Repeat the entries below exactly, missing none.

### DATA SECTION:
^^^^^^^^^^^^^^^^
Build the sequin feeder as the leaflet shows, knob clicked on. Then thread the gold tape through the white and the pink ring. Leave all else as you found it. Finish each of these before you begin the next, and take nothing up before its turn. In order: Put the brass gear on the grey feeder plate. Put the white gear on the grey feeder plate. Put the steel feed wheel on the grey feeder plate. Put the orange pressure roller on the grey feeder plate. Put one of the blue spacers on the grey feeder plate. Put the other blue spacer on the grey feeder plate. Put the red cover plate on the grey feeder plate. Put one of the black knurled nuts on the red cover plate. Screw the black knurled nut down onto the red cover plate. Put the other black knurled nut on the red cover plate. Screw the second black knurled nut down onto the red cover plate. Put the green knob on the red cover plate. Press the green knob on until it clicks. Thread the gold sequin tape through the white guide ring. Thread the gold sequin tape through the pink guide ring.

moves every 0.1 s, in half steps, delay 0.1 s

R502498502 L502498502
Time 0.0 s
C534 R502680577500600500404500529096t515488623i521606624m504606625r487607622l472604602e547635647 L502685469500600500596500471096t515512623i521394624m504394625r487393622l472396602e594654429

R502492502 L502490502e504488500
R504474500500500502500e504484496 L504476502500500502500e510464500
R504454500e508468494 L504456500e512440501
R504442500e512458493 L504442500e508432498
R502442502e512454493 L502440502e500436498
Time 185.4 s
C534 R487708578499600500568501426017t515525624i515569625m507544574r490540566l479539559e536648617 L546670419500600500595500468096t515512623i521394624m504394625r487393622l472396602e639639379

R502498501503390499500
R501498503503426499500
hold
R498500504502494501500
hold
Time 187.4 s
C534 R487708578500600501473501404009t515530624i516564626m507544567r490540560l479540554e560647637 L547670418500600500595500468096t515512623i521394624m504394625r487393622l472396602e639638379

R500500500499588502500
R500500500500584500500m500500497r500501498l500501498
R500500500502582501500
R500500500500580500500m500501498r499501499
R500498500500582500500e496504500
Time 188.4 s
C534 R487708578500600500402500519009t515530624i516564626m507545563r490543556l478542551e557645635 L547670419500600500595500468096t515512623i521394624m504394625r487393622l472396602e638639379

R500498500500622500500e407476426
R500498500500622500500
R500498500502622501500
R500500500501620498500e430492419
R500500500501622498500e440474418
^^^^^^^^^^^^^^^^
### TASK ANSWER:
Build the sequin feeder as the leaflet shows, knob clicked on. Then thread the gold tape through the white and the pink ring. Leave all else as you found it. Finish each of these before you begin the next, and take nothing up before its turn. In order: Put the brass gear on the grey feeder plate. Put the white gear on the grey feeder plate. Put the steel feed wheel on the grey feeder plate. Put the orange pressure roller on the grey feeder plate. Put one of the blue spacers on the grey feeder plate. Put the other blue spacer on the grey feeder plate. Put the red cover plate on the grey feeder plate. Put one of the black knurled nuts on the red cover plate. Screw the black knurled nut down onto the red cover plate. Put the other black knurled nut on the red cover plate. Screw the second black knurled nut down onto the red cover plate. Put the green knob on the red cover plate. Press the green knob on until it clicks. Thread the gold sequin tape through the white guide ring. Thread the gold sequin tape through the pink guide ring.

moves every 0.1 s, in half steps, delay 0.1 s

R502498502 L502498502
Time 0.0 s
C534 R502680577500600500404500529096t515488623i521606624m504606625r487607622l472604602e547635647 L502685469500600500596500471096t515512623i521394624m504394625r487393622l472396602e594654429

R502492502 L502490502e504488500
R504474500500500502500e504484496 L504476502500500502500e510464500
R504454500e508468494 L504456500e512440501
R504442500e512458493 L504442500e508432498
R502442502e512454493 L502440502e500436498
Time 185.4 s
C534 R487708578499600500568501426017t515525624i515569625m507544574r490540566l479539559e536648617 L546670419500600500595500468096t515512623i521394624m504394625r487393622l472396602e639639379

R502498501503390499500
R501498503503426499500
hold
R498500504502494501500
hold
Time 187.4 s
C534 R487708578500600501473501404009t515530624i516564626m507544567r490540560l479540554e560647637 L547670418500600500595500468096t515512623i521394624m504394625r487393622l472396602e639638379

R500500500499588502500
R500500500500584500500m500500497r500501498l500501498
R500500500502582501500
R500500500500580500500m500501498r499501499
R500498500500582500500e496504500
Time 188.4 s
C534 R487708578500600500402500519009t515530624i516564626m507545563r490543556l478542551e557645635 L547670419500600500595500468096t515512623i521394624m504394625r487393622l472396602e638639379

R500498500500622500500e407476426
R500498500500622500500
R500498500502622501500
R500500500501620498500e430492419
R500500500501622498500e440474418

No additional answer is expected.